V. Ongoing Constitutional Challenge

The SHANTI Act faces a constitutional challenge in EAS Sarma v. Union of India[13] before the Supreme Court, filed under Article 32 of the Indian Constitution. The petition challenges the statutory cap on operator liability (₹3,000 crore) and removal of supplier liability as violative of Articles 14, 19, and 21 of the Indian Constitution, invoking the absolute liability doctrine from M.C. Mehta v. Union of India.[14] Regulatory independence of the Atomic Energy Regulatory Board is also questioned. A bench of Hon’ble CJI Surya Kant and Justice Joymalya Bagchi has acknowledged the constitutional sensitivity of the issues.[15] Any ruling on the SHANTI Act’s validity will bear directly on the stability of the Section 38 patent regime.[16]

VI. Commercial and Business Implications

The reform is expected to drive the following commercial and IP activity:

  • Technology licensing agreements with international nuclear companies
  • University and research institution tech transfer through patents
  • International joint ventures in SMR and reactor development
  • Domestic manufacturing ecosystems for nuclear equipment
  • Venture capital and private equity investment in nuclear startups

Practitioners must also note that compulsory licensing under Sections 100 and 101 of the Patents Act remains available: the government may authorize use of patented nuclear inventions with administratively determined compensation,[17] a power likely to be invoked for safety testing, regulatory approval, or emergency deployment, and one that must be factored into licensing valuations. Government customs duty exemptions on nuclear equipment imports until 2035 further signal sustained sectoral commitment.[18]

VII. Conclusion

The SHANTI Act, 2025 marks India’s entry into the global nuclear IP ecosystem, replacing a six-decade absolute prohibition with a conditional patentability framework aligned with international practice. Nuclear patent work now demands cross-disciplinary expertise across patent prosecution, atomic energy regulation, export controls, and constitutional law.

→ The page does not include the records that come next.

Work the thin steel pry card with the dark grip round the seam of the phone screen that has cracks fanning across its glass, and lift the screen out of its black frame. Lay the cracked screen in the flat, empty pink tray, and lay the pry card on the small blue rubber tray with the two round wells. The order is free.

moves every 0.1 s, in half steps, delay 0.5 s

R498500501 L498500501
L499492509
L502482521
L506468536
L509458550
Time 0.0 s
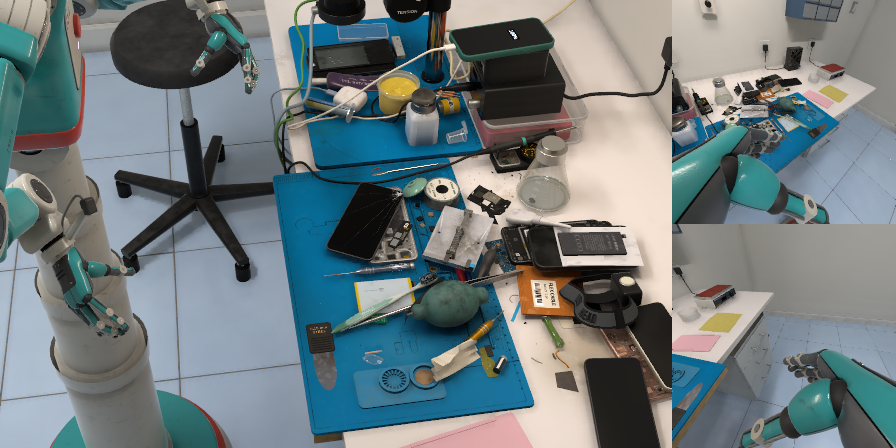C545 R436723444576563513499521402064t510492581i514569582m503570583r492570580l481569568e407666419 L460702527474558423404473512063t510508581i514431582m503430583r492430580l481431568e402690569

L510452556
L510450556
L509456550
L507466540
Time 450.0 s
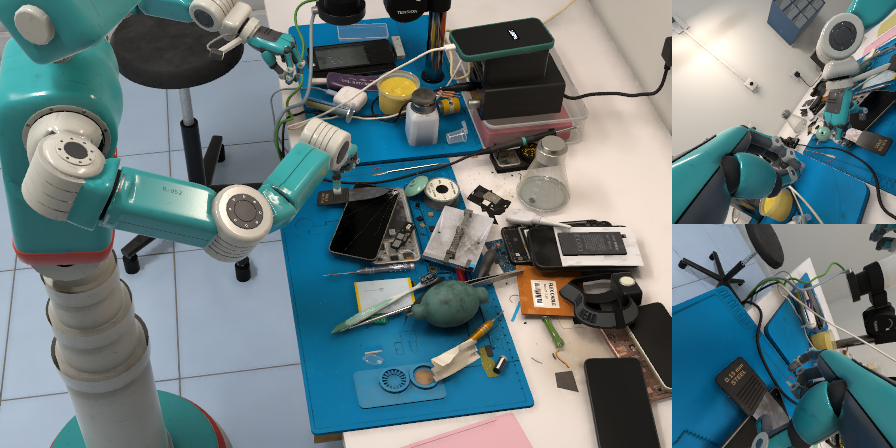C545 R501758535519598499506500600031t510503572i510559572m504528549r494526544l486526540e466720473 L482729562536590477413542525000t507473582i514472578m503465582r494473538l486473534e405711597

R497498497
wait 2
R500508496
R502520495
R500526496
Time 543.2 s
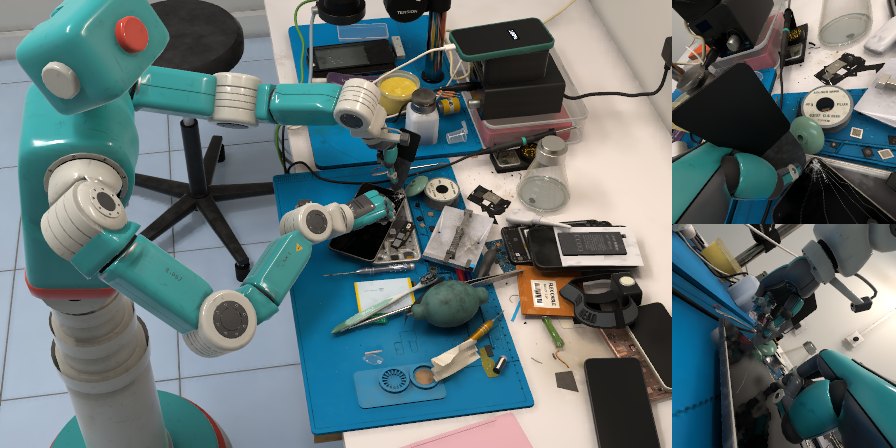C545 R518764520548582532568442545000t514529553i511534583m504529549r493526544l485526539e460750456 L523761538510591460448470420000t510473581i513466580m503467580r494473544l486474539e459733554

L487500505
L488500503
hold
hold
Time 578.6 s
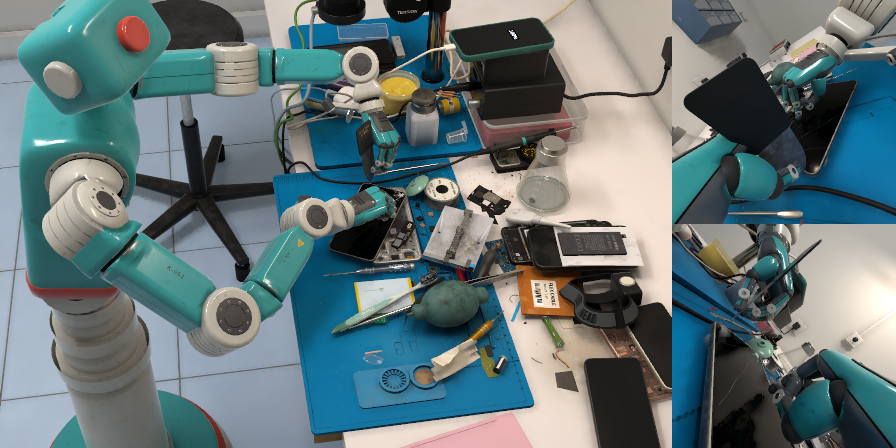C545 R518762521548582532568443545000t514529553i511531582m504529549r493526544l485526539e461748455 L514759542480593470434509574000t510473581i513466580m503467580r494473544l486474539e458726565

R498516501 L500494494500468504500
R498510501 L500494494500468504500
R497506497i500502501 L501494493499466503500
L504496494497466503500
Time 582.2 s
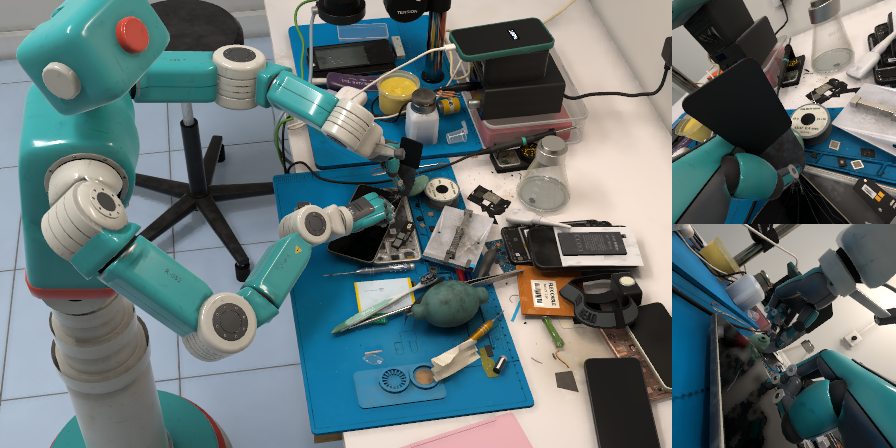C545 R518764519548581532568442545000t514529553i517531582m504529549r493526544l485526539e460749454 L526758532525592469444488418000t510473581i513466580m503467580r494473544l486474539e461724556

The framework’s final shape will be dependent on implementing rules, sensitivity determination precedents, and the resolution of pending Public Interest Litigation.

[1] Patents Act, 1970 (Act No. 39 of 1970), Section 4 (as amended by the SHANTI Act, 2025).

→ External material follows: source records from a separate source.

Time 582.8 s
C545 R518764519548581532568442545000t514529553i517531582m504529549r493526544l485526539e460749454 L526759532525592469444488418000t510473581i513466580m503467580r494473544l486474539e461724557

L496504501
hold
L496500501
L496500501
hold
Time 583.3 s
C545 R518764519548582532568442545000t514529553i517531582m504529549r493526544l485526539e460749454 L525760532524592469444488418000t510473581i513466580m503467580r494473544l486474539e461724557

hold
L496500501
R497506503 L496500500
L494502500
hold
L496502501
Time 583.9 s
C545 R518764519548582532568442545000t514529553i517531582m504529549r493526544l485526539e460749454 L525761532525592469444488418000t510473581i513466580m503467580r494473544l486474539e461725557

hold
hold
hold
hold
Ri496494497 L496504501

[2] Press Information Bureau, Government of India. https://www.pib.gov.in/PressReleasePage.aspx?PRID=2219510&reg=3&lang=1

[3] Indo-US Civil Nuclear Agreement, 2008; Civil Liability for Nuclear Damage Act, 2010

[4] The Third Schedule, SHANTI Act, 2025 (Act No. 39 of 2025), amending Section 4 of the Patents Act, 1970.

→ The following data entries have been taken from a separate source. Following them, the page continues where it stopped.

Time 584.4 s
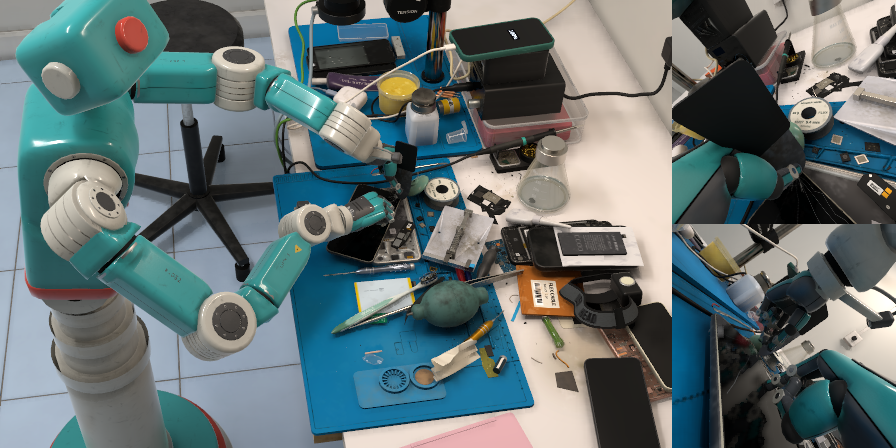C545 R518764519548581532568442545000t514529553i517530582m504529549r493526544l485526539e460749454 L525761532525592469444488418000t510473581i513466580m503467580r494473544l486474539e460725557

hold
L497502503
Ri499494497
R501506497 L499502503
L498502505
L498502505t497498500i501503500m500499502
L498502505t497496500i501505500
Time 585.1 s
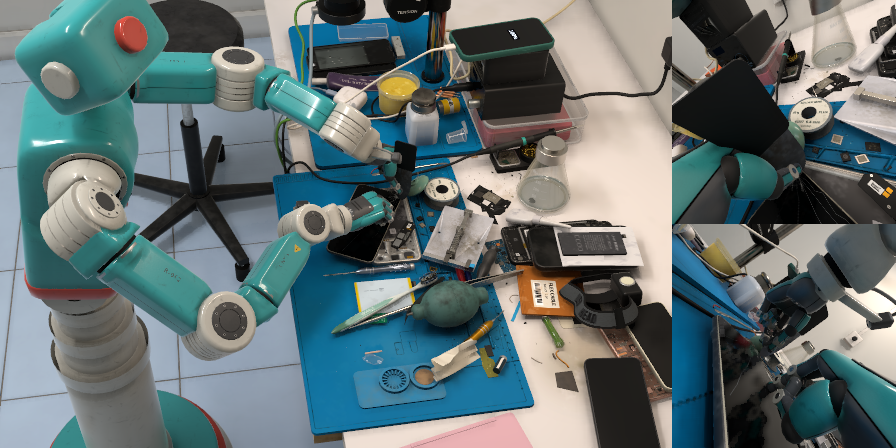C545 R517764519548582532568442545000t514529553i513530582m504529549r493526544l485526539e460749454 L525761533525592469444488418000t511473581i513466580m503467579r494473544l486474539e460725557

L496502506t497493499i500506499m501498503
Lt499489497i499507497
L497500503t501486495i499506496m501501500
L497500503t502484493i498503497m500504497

[5] SHANTI Act, 2025, Sections 3–8 (licensing and participation framework).

[6] SHANTI Act, 2025, Section 38 (Patent Protection for Nuclear Inventions).

[7] SHANTI Act, 2025, Section 38; Rules under Atomic Energy Act pertaining to sensitivity determination and government vesting.

[8] SHANTI Act, 2025, Section 9 (Research and Development Exemption).

[9] SHANTI Act, 2025, Section 38.

[10] Patents Act, 1970, Section 39 (Foreign Filing Licence); SHANTI Act, 2025, Section 40 (coordination with national security authorities).

[11] 35 U.S.C. §§ 181–188 (Patent Secrecy); Atomic Energy Act of 1954, 42 U.S.C. § 2181.

[12] Agreement on Trade-Related Aspects of Intellectual Property Rights (TRIPS), Article 27 (Patentable Subject Matter) and TRIPS, Article 73 (Security Exceptions); Articles 7 and 8 (Objectives and Principles).

[13] EAS Sarma v. Union of India, Writ Petition (Civil) No. 240 of 2026, Supreme Court of India.

[14] M.C. Mehta v. Union of India, 1987 AIR 1086.

[15] SHANTI Act, 2025, Sections 3–8 (Private Participation and Licensing Framework); Schedule I (Permitted Activities).

[16] LawBeat https://lawbeat.in/top-stories/shanti-act-2025-plea-before-supreme-court-challenges-nuclear-energy-law-provisions-on-supplier-liability-1568822

[17] Patents Act, 1970, Sections 100 (Central Government use of patents) and 101 (Authority to use patented inventions).